Chris Respress

No. 37
- Position: Cornerback

Personal information
- Born: Dayton, Ohio, U.S.
- Listed height: 5 ft 11 in (1.80 m)
- Listed weight: 195 lb (88 kg)

Career information
- High school: Dayton (OH) Meadowdale
- College: Defiance
- NFL draft: 2003: undrafted

Career history
- Miami Valley Silverbacks (2007–2009); Cincinnati Commandos (2010); Dayton Silverbacks (2011–2012); Dayton Sharks (2013–2014);

Awards and highlights
- 2010 CIFL Champion; 2011 CIFL Defensive Player of the Year;

= Chris Respress =

American football player

Christopher Eugene Respress is an American former professional football defensive back. He played football and also ran track & field collegiately at Defiance College.

==Early life==
Chris was a graduate of Meadowdale High School in Dayton, Ohio. He excelled in both football and track & field.

==College career==
Chris attended Defiance College, an NCAA Division III institution in Defiance, Ohio. He was a standout member of both the football and track & field teams. While on the football team, Chris played under coaches Robert Taylor and Greg Pscodna.
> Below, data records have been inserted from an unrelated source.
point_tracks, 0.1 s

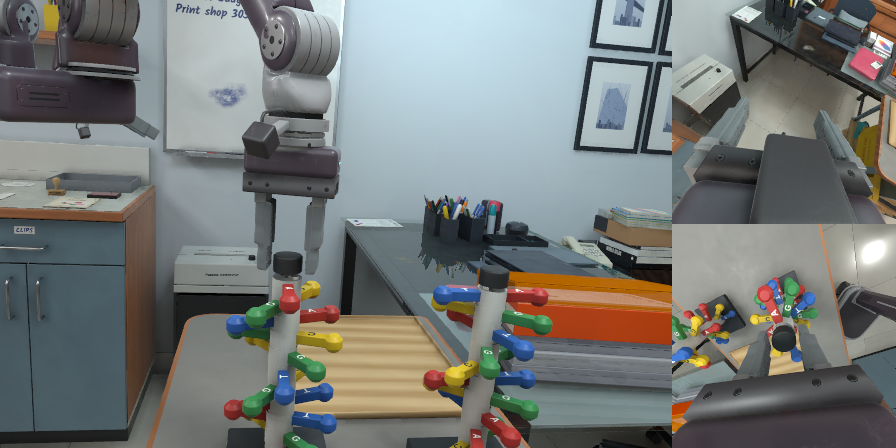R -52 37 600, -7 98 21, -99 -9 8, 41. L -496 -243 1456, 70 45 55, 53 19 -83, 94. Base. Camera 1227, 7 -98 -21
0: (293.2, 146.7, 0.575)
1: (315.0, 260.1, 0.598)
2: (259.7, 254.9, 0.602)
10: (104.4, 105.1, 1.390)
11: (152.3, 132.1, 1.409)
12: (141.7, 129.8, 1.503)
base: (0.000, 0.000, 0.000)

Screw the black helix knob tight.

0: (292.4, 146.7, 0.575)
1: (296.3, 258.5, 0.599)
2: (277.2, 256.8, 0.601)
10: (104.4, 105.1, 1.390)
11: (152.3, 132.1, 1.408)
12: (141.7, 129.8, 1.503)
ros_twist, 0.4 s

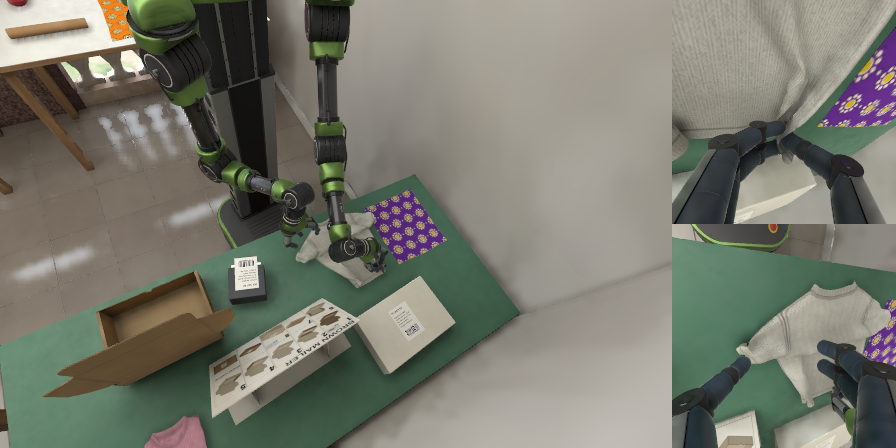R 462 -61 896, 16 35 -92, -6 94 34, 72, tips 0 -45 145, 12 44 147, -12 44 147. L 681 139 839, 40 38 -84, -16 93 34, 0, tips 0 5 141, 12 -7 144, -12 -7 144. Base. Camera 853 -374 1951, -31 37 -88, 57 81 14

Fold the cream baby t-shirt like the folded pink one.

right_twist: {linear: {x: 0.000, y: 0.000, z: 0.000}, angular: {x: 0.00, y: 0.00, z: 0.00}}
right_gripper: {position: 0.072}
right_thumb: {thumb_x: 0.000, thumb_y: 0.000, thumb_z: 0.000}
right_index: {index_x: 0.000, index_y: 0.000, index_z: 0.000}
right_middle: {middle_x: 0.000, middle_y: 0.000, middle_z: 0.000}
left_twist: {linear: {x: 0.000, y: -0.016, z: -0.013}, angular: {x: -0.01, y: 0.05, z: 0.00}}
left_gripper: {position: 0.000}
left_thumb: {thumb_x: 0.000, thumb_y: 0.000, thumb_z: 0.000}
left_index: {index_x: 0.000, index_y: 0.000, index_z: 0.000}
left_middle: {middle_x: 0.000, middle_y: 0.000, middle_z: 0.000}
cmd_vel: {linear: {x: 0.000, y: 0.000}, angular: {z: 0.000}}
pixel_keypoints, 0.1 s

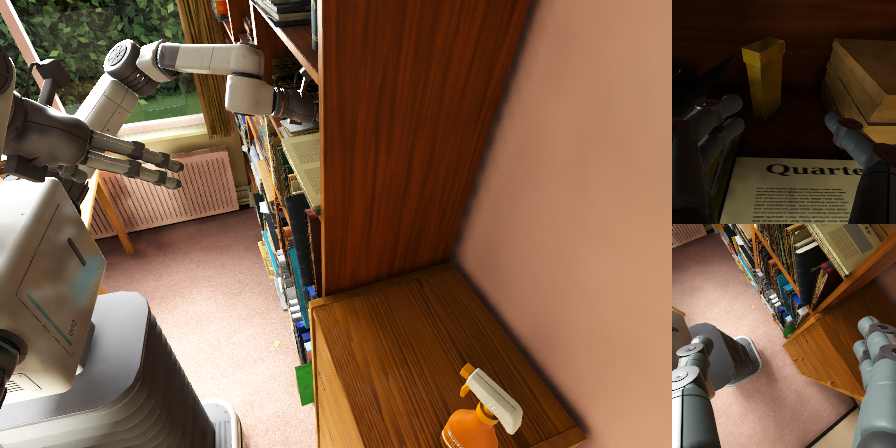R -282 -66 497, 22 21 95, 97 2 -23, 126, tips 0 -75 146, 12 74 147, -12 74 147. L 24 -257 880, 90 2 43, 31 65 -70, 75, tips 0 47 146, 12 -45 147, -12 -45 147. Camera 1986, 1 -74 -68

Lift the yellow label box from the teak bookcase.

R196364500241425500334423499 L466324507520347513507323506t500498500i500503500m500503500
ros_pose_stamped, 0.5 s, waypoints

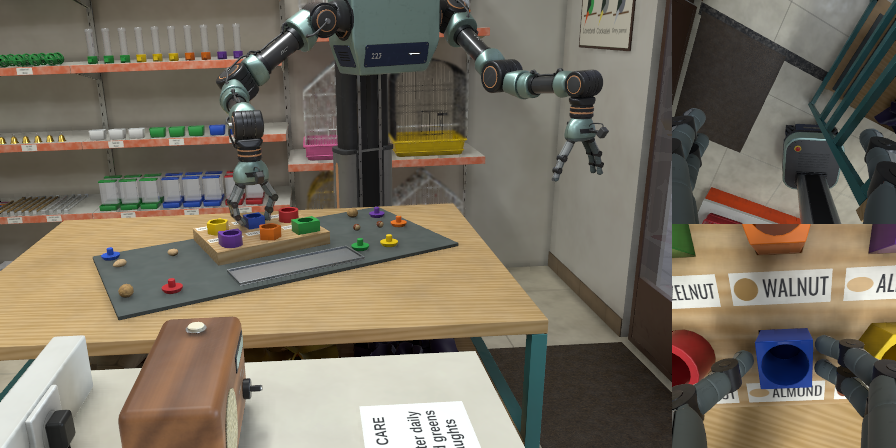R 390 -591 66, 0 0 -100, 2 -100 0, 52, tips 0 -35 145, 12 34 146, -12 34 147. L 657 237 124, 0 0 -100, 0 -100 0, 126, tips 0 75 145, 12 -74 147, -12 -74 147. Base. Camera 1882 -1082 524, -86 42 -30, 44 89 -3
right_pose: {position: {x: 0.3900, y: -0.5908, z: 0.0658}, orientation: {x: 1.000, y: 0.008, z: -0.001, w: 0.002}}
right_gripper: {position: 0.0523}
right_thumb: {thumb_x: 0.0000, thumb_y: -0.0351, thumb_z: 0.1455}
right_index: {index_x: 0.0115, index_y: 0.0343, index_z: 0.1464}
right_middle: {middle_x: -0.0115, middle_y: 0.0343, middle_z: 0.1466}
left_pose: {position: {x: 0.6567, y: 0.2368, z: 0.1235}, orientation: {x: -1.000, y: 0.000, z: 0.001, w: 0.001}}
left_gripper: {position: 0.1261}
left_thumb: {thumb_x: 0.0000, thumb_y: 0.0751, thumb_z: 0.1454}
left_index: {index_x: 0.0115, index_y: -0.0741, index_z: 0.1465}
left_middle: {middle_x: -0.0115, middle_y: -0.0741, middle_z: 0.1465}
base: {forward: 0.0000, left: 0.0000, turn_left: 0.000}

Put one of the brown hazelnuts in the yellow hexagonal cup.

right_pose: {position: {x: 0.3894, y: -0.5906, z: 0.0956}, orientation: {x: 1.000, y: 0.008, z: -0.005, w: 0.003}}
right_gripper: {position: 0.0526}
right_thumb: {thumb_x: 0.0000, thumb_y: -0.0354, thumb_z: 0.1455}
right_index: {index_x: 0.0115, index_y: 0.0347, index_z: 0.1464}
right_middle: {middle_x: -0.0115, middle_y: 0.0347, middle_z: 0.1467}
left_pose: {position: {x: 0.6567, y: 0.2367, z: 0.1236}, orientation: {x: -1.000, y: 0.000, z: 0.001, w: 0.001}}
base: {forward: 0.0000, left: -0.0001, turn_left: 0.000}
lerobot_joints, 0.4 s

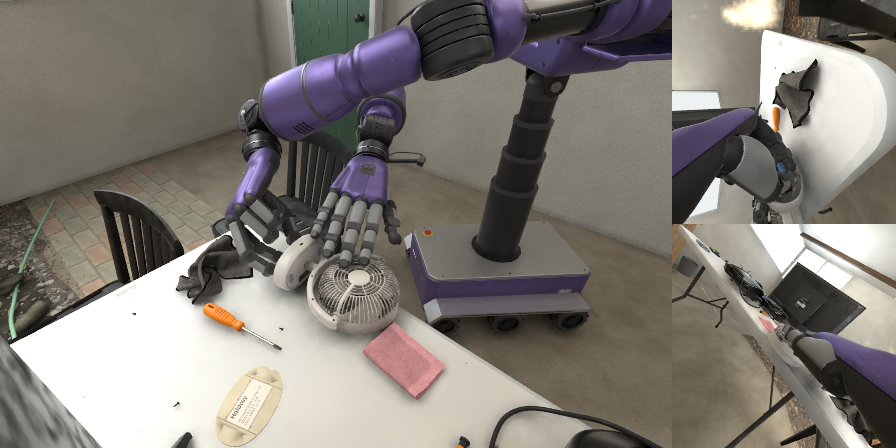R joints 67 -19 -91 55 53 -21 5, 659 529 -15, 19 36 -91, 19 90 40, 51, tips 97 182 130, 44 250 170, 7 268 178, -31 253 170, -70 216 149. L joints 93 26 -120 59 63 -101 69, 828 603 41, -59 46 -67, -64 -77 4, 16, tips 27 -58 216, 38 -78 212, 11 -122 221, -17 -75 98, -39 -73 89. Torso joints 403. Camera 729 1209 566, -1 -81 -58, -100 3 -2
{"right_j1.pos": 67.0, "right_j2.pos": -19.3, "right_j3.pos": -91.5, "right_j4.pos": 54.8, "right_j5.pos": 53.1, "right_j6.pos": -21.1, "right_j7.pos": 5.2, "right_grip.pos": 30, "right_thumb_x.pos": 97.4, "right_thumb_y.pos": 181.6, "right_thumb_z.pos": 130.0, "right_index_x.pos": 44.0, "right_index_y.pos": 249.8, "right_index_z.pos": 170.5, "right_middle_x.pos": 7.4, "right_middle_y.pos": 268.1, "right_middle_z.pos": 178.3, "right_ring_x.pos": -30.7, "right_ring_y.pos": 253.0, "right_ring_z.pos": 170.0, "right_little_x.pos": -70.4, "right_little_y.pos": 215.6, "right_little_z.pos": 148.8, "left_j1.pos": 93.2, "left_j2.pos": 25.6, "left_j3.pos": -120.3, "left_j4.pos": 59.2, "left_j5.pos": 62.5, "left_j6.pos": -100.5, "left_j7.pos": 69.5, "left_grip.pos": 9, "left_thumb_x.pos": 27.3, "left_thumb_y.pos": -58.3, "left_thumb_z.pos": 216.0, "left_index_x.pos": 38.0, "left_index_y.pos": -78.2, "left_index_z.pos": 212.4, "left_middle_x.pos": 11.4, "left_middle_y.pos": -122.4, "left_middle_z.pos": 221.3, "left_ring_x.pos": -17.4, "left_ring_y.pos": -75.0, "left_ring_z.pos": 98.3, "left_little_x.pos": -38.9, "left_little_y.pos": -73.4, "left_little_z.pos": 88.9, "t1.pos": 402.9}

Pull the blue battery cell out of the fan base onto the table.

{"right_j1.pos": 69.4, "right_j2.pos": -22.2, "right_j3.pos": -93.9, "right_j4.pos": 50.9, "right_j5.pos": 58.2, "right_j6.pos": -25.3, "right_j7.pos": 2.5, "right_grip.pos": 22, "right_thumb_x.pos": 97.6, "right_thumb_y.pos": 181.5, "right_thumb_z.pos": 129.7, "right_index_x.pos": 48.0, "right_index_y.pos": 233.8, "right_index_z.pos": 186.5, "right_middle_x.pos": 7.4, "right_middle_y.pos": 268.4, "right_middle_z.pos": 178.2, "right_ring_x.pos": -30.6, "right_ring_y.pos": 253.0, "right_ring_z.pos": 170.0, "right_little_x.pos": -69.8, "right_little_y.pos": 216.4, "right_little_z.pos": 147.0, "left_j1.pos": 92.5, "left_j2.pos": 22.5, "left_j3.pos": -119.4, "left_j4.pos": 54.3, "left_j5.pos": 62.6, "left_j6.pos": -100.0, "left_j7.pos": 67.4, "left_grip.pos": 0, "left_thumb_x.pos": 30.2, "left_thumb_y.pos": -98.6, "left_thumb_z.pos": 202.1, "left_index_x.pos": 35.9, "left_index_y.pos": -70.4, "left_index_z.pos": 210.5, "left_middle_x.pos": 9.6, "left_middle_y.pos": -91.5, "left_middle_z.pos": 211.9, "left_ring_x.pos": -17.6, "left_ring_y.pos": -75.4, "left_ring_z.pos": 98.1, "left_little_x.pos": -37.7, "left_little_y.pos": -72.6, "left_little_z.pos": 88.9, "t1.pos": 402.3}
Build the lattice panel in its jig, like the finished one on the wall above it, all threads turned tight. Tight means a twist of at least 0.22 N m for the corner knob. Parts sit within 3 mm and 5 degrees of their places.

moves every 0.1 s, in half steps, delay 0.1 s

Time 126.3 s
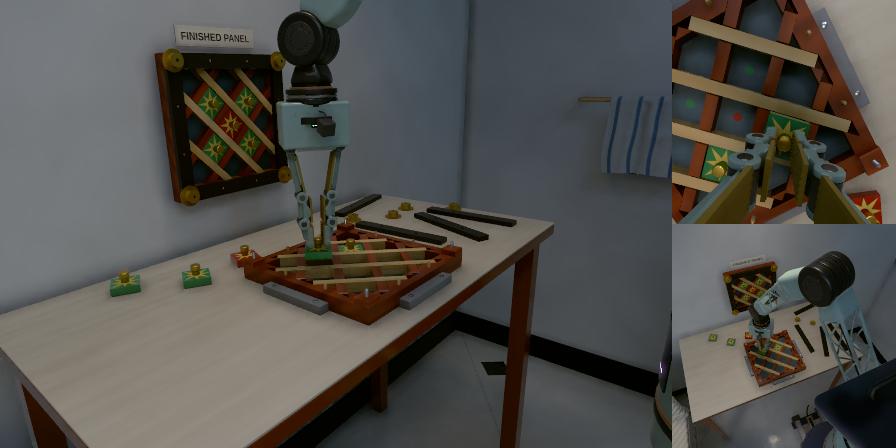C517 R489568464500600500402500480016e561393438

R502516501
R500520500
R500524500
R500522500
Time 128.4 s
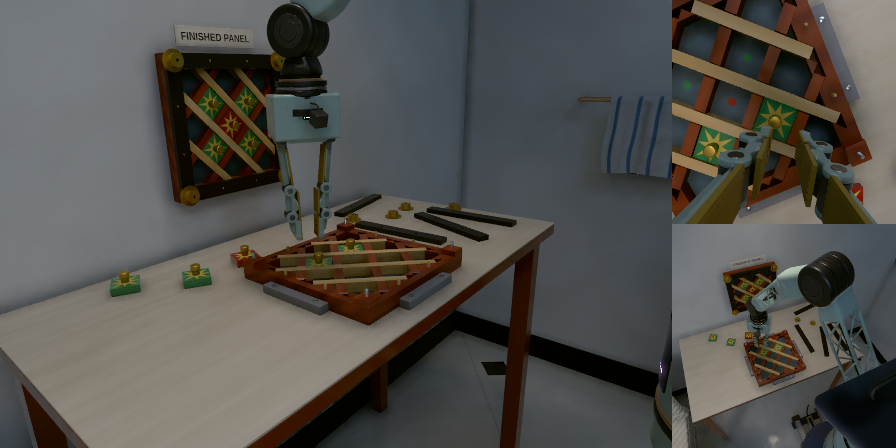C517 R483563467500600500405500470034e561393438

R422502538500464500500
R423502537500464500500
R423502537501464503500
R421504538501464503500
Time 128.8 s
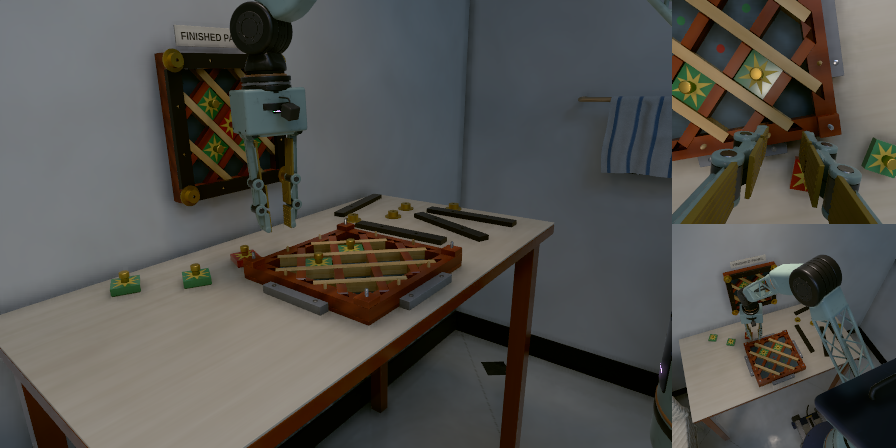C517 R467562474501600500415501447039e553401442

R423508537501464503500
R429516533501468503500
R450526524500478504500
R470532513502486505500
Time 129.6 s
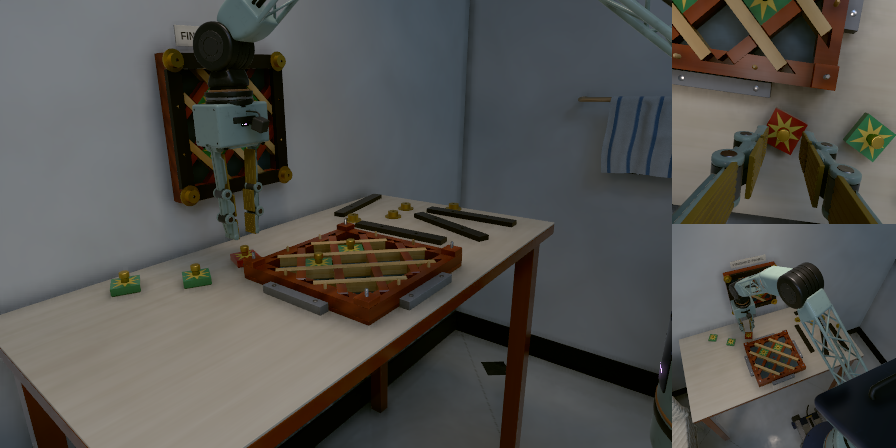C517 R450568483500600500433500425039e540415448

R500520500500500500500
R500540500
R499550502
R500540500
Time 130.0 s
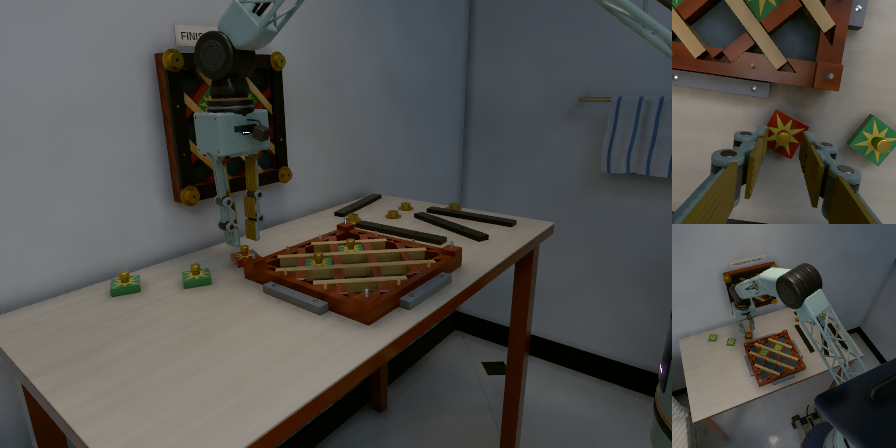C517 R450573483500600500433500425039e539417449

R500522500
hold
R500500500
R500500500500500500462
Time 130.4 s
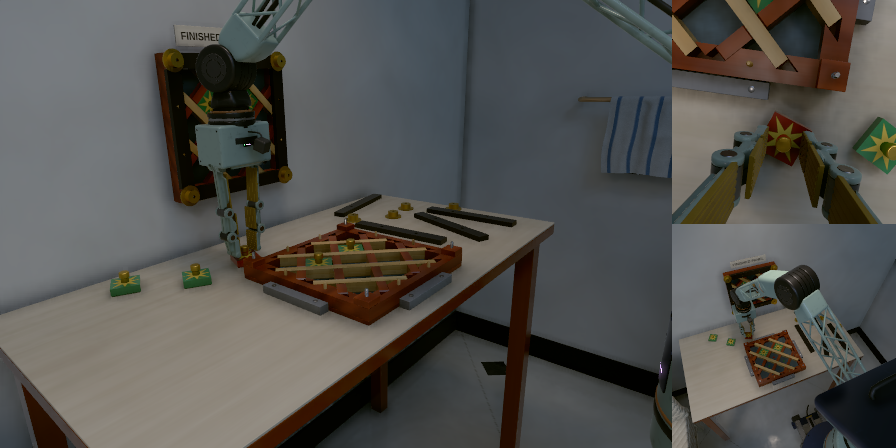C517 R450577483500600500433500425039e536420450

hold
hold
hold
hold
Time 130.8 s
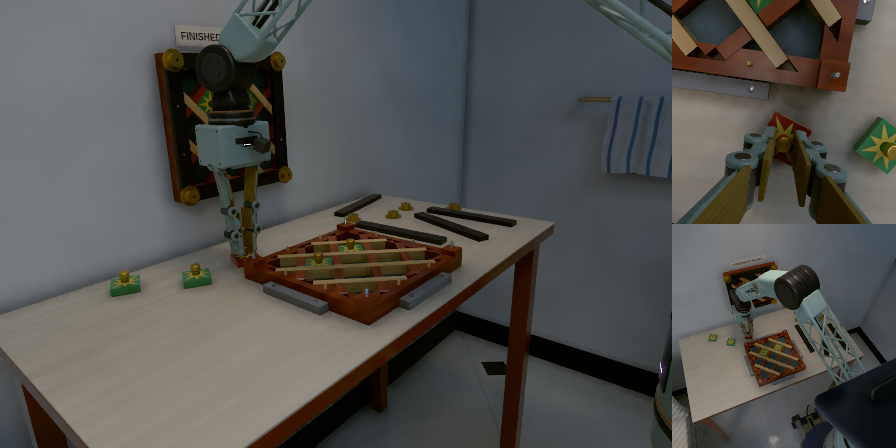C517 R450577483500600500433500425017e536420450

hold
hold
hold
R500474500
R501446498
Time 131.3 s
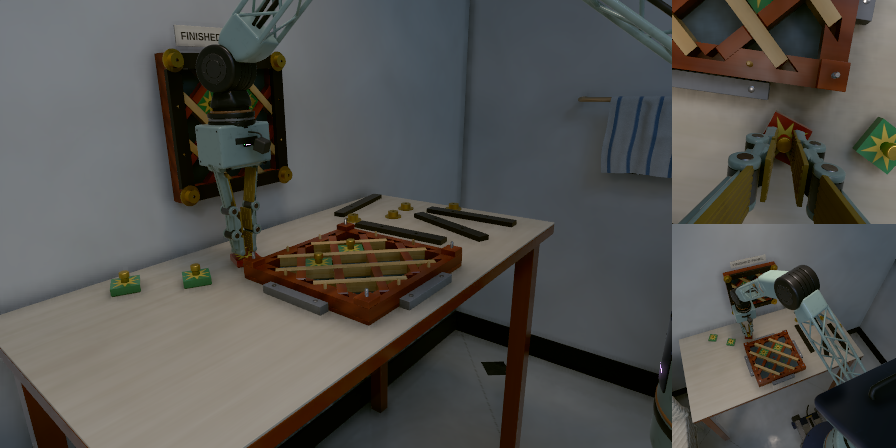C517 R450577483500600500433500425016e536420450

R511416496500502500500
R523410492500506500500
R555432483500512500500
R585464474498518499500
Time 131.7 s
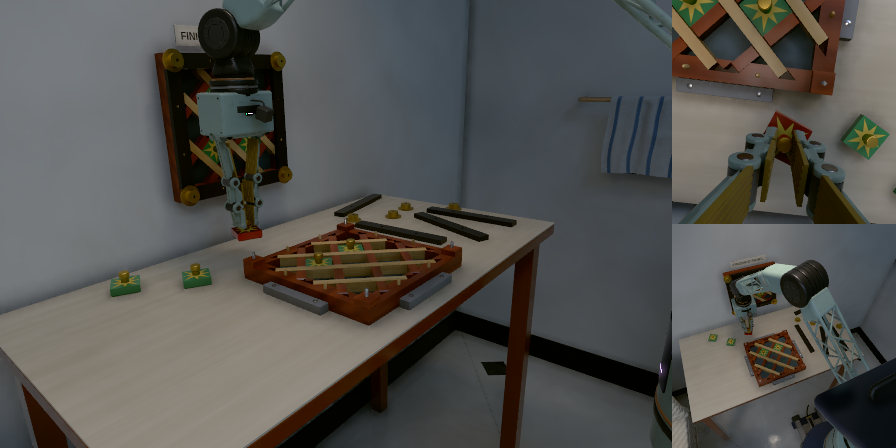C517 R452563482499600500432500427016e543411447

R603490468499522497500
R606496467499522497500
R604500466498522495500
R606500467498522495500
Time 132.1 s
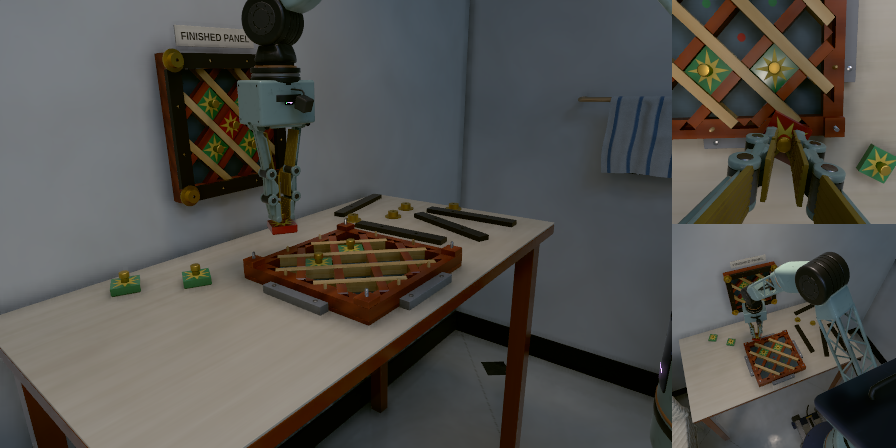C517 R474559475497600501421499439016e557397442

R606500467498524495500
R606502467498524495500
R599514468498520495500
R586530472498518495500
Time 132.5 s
Respress's track school record places.
- He's tied for 5th fastest 100 M Dash times in school history with - 10.83 (2001)
- He owns the 4th fastest 200 M Dash time in school history with - 22.76 (2001)
- Owns the 10th longest jump in the school's Long Jump history with - 20' 8" (2003)
- Owns the 8th longest jump in the school's Triple Jump history with - 41' 8" (2001)

==Professional career==
In 2007, Respress quickly jumped at the opportunity to try out for the local indoor football team, the Miami Valley Silverbacks. He made the team and played 3 seasons for them starting as a cornerback, and occasionally returning kicks. He helped the team to their first ever playoff berth.
In 2008, he had 47 tackles and 5 interceptions.

In 2010, Respress left the more local Silverbacks, to join the newly founded Cincinnati Commandos. He contributed 16.5 tackles and three interceptions while starting in a defensive backfield that proved to be the league's best, en route to CIFL Championship Game victory.

In 2011, he returned to the Silverbacks, as the team relocated to Dayton. Respress went on to have quite possibly the best season of his indoor football career posting 18.5 tackles, one sack and eight interceptions while leading the Silverbacks to an appearance in the CIFL Playoffs. He was named the 2011 CIFL Defensive Player of the Year, while playing for Defensive Coordinator, Lorenzo Styles.